A: High-grade serous carcinomas are distinct neoplasms with different pathogenesis, behavior, and response to treatment than low grade tumours. They are aggressive tumours that usually grow quickly and spread widely before diagnosis. Although these tumours typically respond well to initial treatment with surgery and chemotherapy, the goal of cure is illusive.
Q: What are the signs and symptoms of ovarian cancer?
A: Symptoms of ovarian cancer are often vague, you should see your physician if some of the following symptoms persist or progress for 2 to 3 weeks: abdominal discomfort, pressure or pain, abdominal swelling, change in bowel habits, feeling full after a light meal, indigestion, gas, upset stomach, fatigue, more frequent or urgent urination, abnormal vaginal bleeding.
Q: Isn’t ovarian cancer one disease?
A: Ovarian cancer is now known to have a number of subtypes, which originate in different areas, develop in different ways, and respond differently to treatment. Some of the commonly known ovarian cancer subtypes are: high-grade serous cancer, clear cell carcinoma, and endometrioid cancer.
Q: I have endometriosis; does this mean I will one day develop ovarian cancer?
A: Recently it was discovered that endometriosis is linked to two types of ovarian cancer, but this does not mean that every person with endometriosis will develop ovarian cancer.
Prevention: Removing the Fallopian Tubes
Q: Aside from surgical removal of my fallopian tubes, are there other ways to reduce the risk of developing ovarian cancer?
A: Currently, there is no known screening test for ovarian cancer. It’s known that use of the oral contraceptive, pregnancy, tubal ligation and breastfeeding all lower the risk of ovarian cancer.

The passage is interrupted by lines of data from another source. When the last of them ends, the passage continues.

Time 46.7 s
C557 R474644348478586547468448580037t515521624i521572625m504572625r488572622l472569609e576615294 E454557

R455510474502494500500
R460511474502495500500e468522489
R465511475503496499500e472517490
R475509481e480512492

Q: I have a scheduled hysterectomy in the coming months, should I talk to my physician to ensure they remove my fallopian tubes at the same time?
A: Absolutely. Your gynecologist will be the best person to talk to about your coming surgery.

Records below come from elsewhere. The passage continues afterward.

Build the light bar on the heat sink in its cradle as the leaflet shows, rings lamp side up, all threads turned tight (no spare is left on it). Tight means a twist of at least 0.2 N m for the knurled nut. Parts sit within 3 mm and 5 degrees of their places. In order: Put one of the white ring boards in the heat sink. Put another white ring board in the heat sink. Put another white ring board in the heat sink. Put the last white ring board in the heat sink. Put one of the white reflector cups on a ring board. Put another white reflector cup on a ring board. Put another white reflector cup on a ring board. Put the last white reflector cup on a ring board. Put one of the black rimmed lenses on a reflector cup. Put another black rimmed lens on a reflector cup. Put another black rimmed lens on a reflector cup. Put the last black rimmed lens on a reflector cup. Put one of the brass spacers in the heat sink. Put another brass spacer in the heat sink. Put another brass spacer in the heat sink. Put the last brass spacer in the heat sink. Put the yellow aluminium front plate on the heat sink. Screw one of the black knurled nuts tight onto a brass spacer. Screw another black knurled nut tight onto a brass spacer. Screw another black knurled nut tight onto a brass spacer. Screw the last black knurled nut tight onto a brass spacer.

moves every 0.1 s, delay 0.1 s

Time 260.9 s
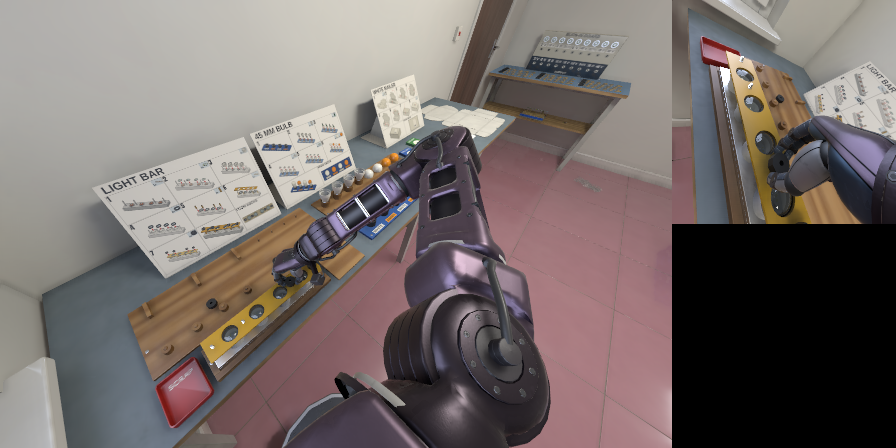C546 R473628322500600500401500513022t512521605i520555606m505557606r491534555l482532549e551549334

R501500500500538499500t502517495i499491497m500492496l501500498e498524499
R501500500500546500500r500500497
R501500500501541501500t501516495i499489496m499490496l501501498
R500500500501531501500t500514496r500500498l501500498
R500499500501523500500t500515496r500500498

Q: I have already had a hysterectomy, is it likely that I still have my fallopian tubes?
A: If your ovaries were left in place at the time of your hysterectomy, it is most likely that you still have your fallopian tubes. Removing the fallopian tubes is a new change in surgical practice. To be sure, you can check with the surgeon who performed your surgery.
Q: Should I have my fallopian tubes removed now if I’ve already had a hysterectomy or tubal ligation?
A: We would not suggest undergoing a surgical procedure to remove the fallopian tubes as the sole indication for surgery.
Q: Does having my fallopian tubes removed increase the risk of my surgery?
A: For women undergoing gynecologic surgery for other valid indications, fallopian tube removal does not meaningfully increase the surgical risks.
Genetic Mutations in Ovarian Cancer
Q: I was recently diagnosed with ovarian cancer, should I be tested for the BRCA gene mutation?
A: There are several types of ovarian cancer and we are recommending that all patients diagnosed with high grade serous ovarian cancer be referred for genetic counseling and testing.
Q: My mother had ovarian cancer, should I have testing for the BRCA 1 and 2 gene mutations?
A: That depends on a complete understanding of your entire family history. Your physician can consult the BC Cancer Agency’s Hereditary Cancer Program for specific referral criteria. Link to BCCA Hereditary Cancer Program (http://www.bccancer.bc.ca/HPI/CancerManagementGuidelines/HereditaryCancerProgram/default.htm)
Q: How do I access genetic testing for ovarian cancer?
A: You must be referred by a physician.
Q: I’ve had genetic testing for the BRCA gene mutation and it was positive, should I have a hysterectomy and remove my fallopian tubes?
A: It is important that every BRCA mutation carrier have a thorough understanding of her risks and options for risk reduction. You will likely be referred to a Gynecologist or Gynecologic Oncologist for a complete individualized discussion. You will also need to review your options for Breast Cancer screening and risk reduction.